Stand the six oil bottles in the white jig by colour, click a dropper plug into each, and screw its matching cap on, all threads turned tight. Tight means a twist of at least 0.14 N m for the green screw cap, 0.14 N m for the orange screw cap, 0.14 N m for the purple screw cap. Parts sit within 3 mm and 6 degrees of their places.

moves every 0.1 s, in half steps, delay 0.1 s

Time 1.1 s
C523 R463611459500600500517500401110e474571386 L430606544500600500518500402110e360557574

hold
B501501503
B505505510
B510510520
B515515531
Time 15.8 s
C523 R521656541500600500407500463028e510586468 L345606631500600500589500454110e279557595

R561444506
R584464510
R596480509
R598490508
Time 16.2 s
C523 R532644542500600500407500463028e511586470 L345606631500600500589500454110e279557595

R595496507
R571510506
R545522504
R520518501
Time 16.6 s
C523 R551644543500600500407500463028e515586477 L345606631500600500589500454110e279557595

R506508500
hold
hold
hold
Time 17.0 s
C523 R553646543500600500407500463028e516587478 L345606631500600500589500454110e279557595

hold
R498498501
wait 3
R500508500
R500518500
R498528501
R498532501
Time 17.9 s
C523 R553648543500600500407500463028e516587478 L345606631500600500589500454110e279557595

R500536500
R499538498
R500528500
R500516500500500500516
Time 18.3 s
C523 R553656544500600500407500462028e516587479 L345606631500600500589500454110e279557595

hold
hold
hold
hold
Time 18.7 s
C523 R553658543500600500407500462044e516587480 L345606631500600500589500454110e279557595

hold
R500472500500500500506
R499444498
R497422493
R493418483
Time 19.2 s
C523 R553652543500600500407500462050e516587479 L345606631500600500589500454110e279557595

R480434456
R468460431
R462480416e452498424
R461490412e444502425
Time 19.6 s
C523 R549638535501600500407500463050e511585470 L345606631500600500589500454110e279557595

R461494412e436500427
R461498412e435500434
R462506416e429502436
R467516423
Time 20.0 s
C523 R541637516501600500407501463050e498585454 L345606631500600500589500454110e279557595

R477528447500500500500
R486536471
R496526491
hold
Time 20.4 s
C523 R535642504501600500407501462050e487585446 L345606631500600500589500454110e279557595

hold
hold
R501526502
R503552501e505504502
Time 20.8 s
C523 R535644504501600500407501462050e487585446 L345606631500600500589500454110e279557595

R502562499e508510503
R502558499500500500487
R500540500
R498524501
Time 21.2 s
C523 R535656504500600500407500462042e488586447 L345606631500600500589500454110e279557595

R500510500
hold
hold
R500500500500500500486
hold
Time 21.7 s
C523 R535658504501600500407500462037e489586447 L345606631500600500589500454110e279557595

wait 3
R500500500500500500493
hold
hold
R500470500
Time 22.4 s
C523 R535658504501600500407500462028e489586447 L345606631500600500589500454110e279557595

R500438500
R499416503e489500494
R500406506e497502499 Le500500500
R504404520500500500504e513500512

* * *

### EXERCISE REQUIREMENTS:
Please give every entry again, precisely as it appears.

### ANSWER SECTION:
Stand the six oil bottles in the white jig by colour, click a dropper plug into each, and screw its matching cap on, all threads turned tight. Tight means a twist of at least 0.14 N m for the green screw cap, 0.14 N m for the orange screw cap, 0.14 N m for the purple screw cap. Parts sit within 3 mm and 6 degrees of their places.

moves every 0.1 s, in half steps, delay 0.1 s

Time 1.1 s
C523 R463611459500600500517500401110e474571386 L430606544500600500518500402110e360557574

hold
B501501503
B505505510
B510510520
B515515531
Time 15.8 s
C523 R521656541500600500407500463028e510586468 L345606631500600500589500454110e279557595

R561444506
R584464510
R596480509
R598490508
Time 16.2 s
C523 R532644542500600500407500463028e511586470 L345606631500600500589500454110e279557595

R595496507
R571510506
R545522504
R520518501
Time 16.6 s
C523 R551644543500600500407500463028e515586477 L345606631500600500589500454110e279557595

R506508500
hold
hold
hold
Time 17.0 s
C523 R553646543500600500407500463028e516587478 L345606631500600500589500454110e279557595

hold
R498498501
wait 3
R500508500
R500518500
R498528501
R498532501
Time 17.9 s
C523 R553648543500600500407500463028e516587478 L345606631500600500589500454110e279557595

R500536500
R499538498
R500528500
R500516500500500500516
Time 18.3 s
C523 R553656544500600500407500462028e516587479 L345606631500600500589500454110e279557595

hold
hold
hold
hold
Time 18.7 s
C523 R553658543500600500407500462044e516587480 L345606631500600500589500454110e279557595

hold
R500472500500500500506
R499444498
R497422493
R493418483
Time 19.2 s
C523 R553652543500600500407500462050e516587479 L345606631500600500589500454110e279557595

R480434456
R468460431
R462480416e452498424
R461490412e444502425
Time 19.6 s
C523 R549638535501600500407500463050e511585470 L345606631500600500589500454110e279557595

R461494412e436500427
R461498412e435500434
R462506416e429502436
R467516423
Time 20.0 s
C523 R541637516501600500407501463050e498585454 L345606631500600500589500454110e279557595

R477528447500500500500
R486536471
R496526491
hold
Time 20.4 s
C523 R535642504501600500407501462050e487585446 L345606631500600500589500454110e279557595

hold
hold
R501526502
R503552501e505504502
Time 20.8 s
C523 R535644504501600500407501462050e487585446 L345606631500600500589500454110e279557595

R502562499e508510503
R502558499500500500487
R500540500
R498524501
Time 21.2 s
C523 R535656504500600500407500462042e488586447 L345606631500600500589500454110e279557595

R500510500
hold
hold
R500500500500500500486
hold
Time 21.7 s
C523 R535658504501600500407500462037e489586447 L345606631500600500589500454110e279557595

wait 3
R500500500500500500493
hold
hold
R500470500
Time 22.4 s
C523 R535658504501600500407500462028e489586447 L345606631500600500589500454110e279557595

R500438500
R499416503e489500494
R500406506e497502499 Le500500500
R504404520500500500504e513500512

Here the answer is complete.